There were other oddities. Caddock's career in international Rugby is a bit odd, he apparently played for his country from the age of 32 to the age of 40, although generally Rugby players are in their prime in their early to mid 20's and few are still playing even at club level beyond 35 - and there's no mention of which club he played for when not engaged in international matches, although that's where his closest friendships would be forged.

Here's one for Luggie: at one point Francis removes shopping from his 1970's vintage Fiat 500 and then kicks the rear door closed.

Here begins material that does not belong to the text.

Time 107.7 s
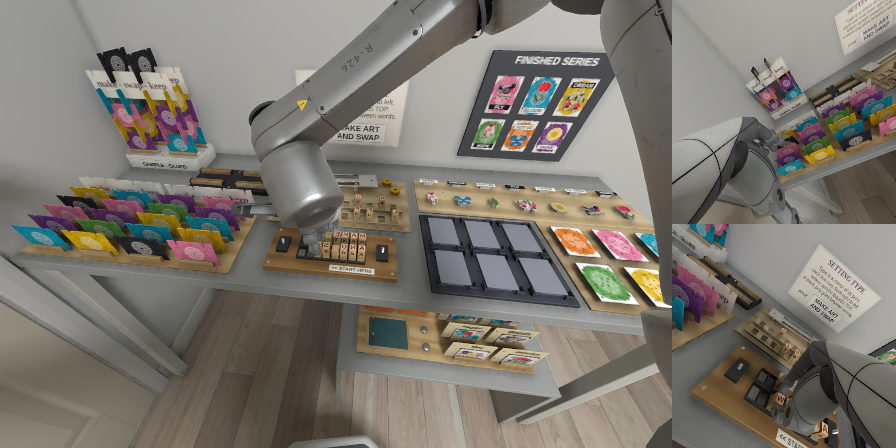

The Fiat 500 is a two-door car, and although it has a rear hatch, this gives access to the engine, not luggage space, since it's a rear-engined vehicle.

There are some Americanisms:

'The brothers had done more for him than anyone outside of his grandparents.' We would say 'apart from'

'Absolutely nutters' (this probably an attempt at a Britishism, but the Brits would say 'absolute nutters'.

“What am I? Chopped Liver?” This Americanism originates, I think, in the Jewish community, of New York?

I regularly gripe about the outlandish names so often assigned to characters in stories. This one does quite well, with names like Graham, Francis, even Rupert just about passes. But Caddock and Hadrian?

Despite all the above I read to the end and enjoyed it. Thanks Nigel for bringing it to my attention!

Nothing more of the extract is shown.